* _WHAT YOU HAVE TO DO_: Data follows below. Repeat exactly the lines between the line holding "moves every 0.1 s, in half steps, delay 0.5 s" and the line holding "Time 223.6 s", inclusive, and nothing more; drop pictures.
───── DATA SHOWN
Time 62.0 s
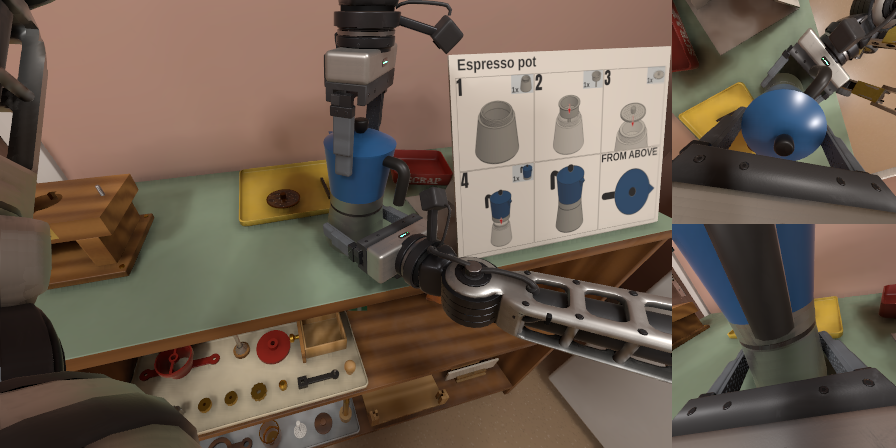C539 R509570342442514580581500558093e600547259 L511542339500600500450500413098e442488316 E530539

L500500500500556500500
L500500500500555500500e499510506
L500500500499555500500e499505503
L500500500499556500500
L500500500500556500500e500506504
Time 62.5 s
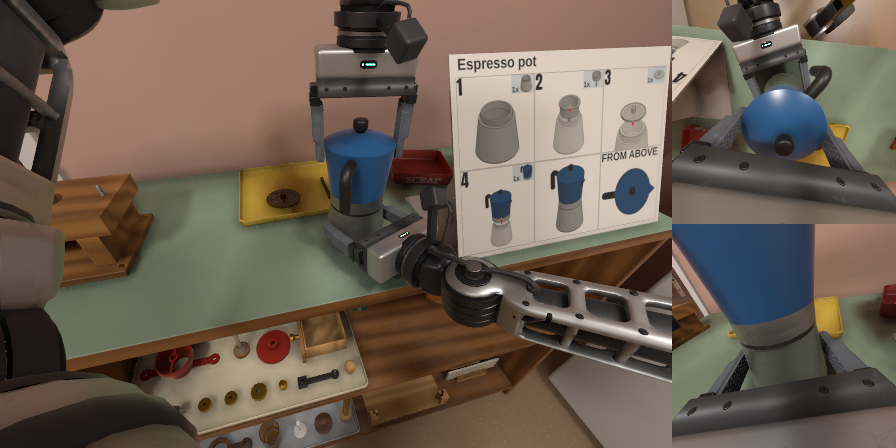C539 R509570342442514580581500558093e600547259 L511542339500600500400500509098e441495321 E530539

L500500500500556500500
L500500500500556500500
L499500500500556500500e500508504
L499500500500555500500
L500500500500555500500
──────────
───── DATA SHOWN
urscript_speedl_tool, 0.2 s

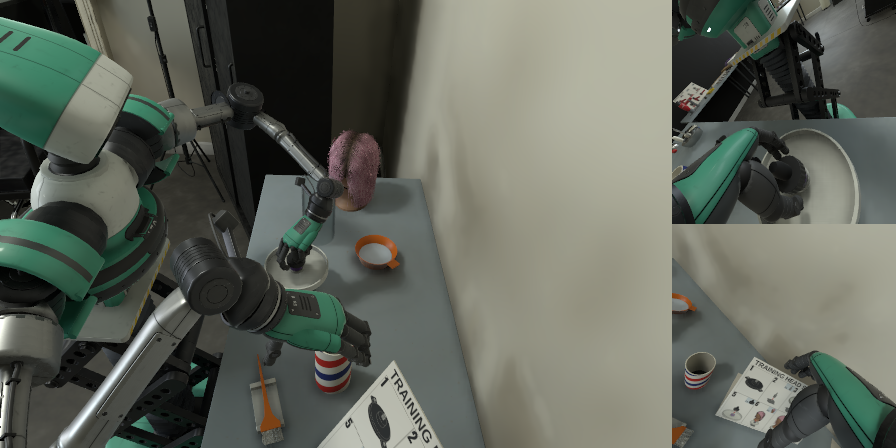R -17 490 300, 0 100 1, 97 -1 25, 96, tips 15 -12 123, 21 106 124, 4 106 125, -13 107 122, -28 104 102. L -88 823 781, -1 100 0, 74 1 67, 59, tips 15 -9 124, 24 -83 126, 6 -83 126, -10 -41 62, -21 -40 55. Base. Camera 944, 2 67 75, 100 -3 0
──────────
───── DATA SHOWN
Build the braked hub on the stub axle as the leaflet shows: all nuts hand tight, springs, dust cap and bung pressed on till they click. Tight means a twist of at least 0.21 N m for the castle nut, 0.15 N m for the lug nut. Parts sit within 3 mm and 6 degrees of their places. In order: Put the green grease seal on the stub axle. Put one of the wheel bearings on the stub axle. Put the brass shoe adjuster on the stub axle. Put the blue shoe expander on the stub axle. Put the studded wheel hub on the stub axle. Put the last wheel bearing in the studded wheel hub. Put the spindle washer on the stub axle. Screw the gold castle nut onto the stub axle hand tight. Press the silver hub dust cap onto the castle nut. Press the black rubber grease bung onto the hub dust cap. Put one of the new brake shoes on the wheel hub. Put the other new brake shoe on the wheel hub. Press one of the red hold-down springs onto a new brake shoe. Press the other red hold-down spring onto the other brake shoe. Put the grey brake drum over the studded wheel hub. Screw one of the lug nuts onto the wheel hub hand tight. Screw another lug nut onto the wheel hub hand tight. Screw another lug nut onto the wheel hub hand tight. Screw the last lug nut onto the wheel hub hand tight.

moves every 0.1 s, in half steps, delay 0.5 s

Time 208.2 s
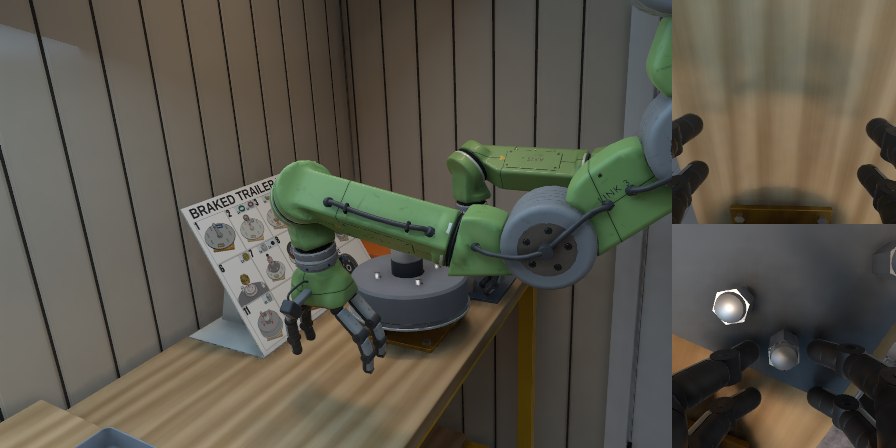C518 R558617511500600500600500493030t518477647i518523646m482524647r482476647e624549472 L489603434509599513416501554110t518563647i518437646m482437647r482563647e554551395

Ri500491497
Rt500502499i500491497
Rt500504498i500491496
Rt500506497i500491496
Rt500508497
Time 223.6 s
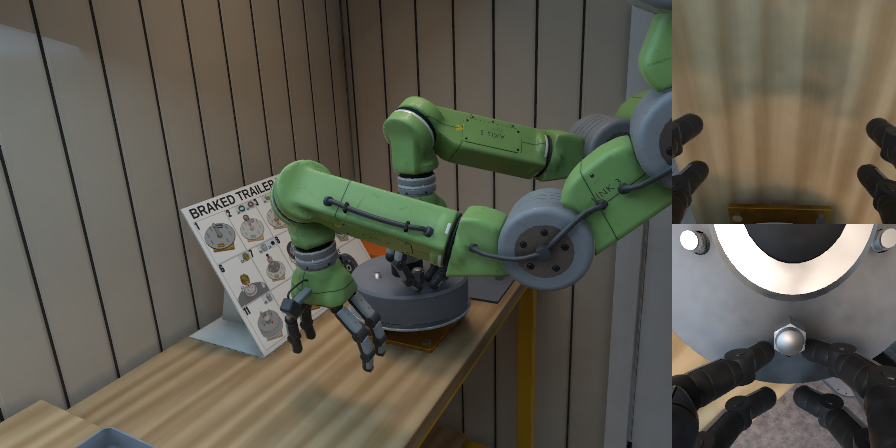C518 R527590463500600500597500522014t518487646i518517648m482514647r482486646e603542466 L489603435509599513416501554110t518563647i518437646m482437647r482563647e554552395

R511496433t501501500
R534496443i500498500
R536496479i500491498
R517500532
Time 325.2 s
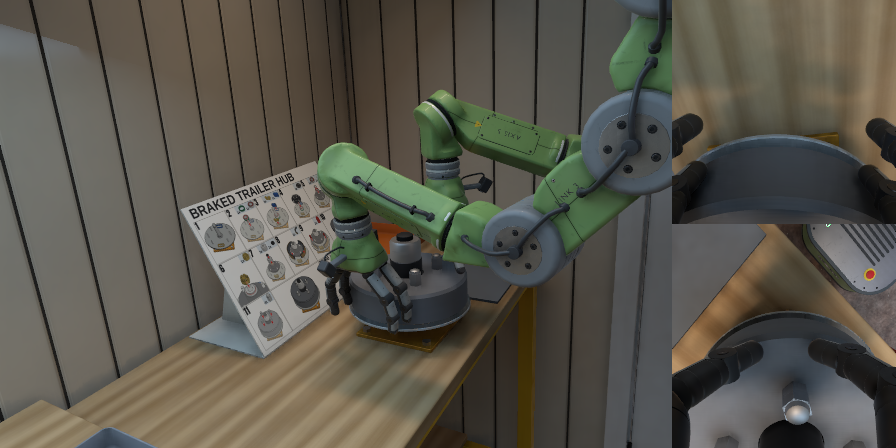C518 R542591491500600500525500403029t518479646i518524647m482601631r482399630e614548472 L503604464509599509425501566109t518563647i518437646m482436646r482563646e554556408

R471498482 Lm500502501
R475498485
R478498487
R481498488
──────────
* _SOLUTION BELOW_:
moves every 0.1 s, in half steps, delay 0.5 s

Time 208.2 s
C518 R558617511500600500600500493030t518477647i518523646m482524647r482476647e624549472 L489603434509599513416501554110t518563647i518437646m482437647r482563647e554551395

Ri500491497
Rt500502499i500491497
Rt500504498i500491496
Rt500506497i500491496
Rt500508497
Time 223.6 s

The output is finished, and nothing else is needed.